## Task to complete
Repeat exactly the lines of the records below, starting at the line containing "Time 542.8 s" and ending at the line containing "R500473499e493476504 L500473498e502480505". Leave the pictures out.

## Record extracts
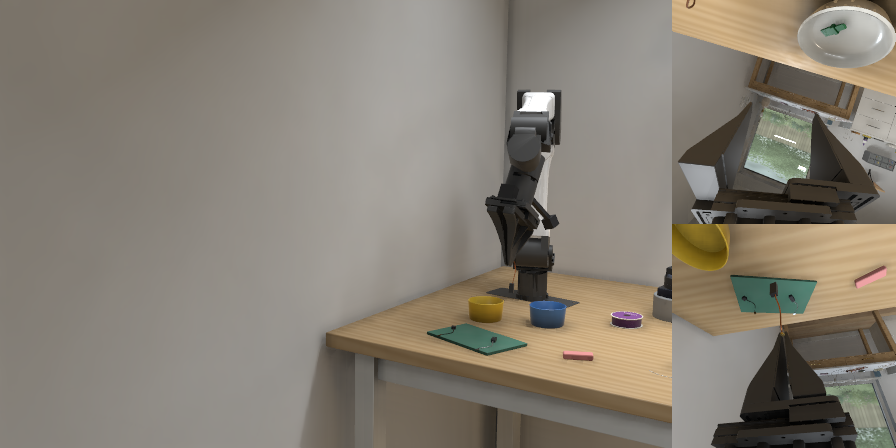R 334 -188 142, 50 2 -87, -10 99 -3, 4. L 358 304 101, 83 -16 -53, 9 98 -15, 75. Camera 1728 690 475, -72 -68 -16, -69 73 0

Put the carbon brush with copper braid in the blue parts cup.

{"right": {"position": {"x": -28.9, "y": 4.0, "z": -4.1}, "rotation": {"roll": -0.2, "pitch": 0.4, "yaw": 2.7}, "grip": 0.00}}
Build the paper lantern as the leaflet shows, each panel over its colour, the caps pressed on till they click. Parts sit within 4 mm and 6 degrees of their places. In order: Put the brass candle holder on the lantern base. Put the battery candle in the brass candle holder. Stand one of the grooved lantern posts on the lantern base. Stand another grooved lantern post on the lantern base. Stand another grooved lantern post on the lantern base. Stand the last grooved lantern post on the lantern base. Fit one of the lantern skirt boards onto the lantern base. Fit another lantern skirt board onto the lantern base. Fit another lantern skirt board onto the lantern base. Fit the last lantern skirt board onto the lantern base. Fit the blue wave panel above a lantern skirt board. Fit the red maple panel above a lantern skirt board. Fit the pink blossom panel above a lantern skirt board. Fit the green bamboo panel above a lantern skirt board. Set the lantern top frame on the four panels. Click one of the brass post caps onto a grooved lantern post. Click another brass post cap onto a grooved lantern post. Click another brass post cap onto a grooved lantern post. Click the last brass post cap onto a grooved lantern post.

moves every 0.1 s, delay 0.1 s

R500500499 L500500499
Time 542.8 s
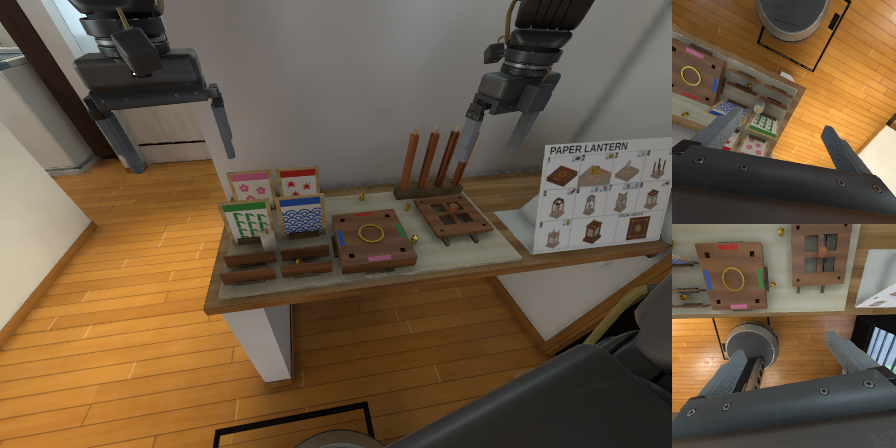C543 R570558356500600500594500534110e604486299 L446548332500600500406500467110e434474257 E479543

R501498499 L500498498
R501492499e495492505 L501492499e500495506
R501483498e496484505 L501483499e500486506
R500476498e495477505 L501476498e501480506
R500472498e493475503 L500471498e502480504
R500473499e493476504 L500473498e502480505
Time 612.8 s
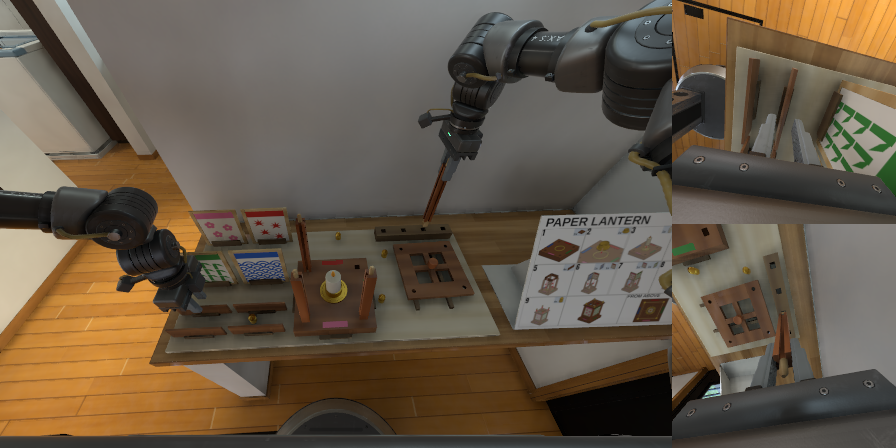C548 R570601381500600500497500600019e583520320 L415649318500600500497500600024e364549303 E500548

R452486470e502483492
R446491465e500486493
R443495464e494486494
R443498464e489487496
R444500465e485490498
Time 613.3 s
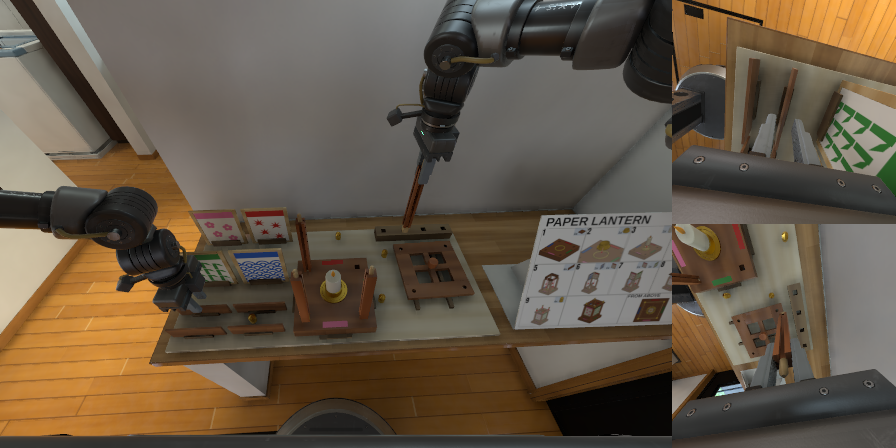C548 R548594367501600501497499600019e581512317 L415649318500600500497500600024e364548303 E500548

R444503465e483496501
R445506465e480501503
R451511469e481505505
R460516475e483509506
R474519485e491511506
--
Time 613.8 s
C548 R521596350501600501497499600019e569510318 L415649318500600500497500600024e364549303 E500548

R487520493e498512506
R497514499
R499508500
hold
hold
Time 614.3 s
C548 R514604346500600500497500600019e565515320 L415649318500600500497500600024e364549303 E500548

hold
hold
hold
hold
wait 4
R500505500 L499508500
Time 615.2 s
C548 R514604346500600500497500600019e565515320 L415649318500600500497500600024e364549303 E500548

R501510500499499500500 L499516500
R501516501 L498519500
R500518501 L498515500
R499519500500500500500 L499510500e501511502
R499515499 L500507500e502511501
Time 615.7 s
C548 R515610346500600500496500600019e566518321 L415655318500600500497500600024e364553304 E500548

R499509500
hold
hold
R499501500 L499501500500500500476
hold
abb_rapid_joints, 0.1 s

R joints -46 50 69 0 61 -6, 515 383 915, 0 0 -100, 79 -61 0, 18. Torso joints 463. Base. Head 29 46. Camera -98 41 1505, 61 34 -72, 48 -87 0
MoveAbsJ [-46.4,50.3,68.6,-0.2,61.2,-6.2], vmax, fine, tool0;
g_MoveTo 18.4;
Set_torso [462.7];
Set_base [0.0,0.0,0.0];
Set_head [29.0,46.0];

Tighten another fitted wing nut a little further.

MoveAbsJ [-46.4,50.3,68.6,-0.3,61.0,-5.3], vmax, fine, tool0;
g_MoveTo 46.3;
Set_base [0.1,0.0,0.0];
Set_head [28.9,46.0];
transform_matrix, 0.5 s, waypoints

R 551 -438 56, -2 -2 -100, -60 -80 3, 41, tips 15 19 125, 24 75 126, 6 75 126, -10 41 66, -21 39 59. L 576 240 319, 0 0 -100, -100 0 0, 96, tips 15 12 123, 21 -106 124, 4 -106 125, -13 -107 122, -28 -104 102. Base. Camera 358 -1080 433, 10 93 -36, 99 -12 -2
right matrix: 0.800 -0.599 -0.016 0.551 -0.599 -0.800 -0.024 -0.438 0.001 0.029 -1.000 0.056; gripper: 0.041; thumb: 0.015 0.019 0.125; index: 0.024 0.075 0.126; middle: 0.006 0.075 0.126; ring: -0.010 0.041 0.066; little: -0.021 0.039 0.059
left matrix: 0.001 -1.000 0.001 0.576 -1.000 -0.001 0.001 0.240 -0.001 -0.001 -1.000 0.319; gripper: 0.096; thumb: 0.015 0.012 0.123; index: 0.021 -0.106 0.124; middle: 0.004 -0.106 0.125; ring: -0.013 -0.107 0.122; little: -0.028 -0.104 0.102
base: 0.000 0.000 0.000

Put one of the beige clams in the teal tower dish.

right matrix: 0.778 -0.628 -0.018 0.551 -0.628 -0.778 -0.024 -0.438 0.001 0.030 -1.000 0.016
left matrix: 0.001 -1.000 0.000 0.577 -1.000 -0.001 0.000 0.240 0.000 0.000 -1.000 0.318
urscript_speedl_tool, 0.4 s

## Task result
Time 542.8 s
C543 R570558356500600500594500534110e604486299 L446548332500600500406500467110e434474257 E479543

R501498499 L500498498
R501492499e495492505 L501492499e500495506
R501483498e496484505 L501483499e500486506
R500476498e495477505 L501476498e501480506
R500472498e493475503 L500471498e502480504
R500473499e493476504 L500473498e502480505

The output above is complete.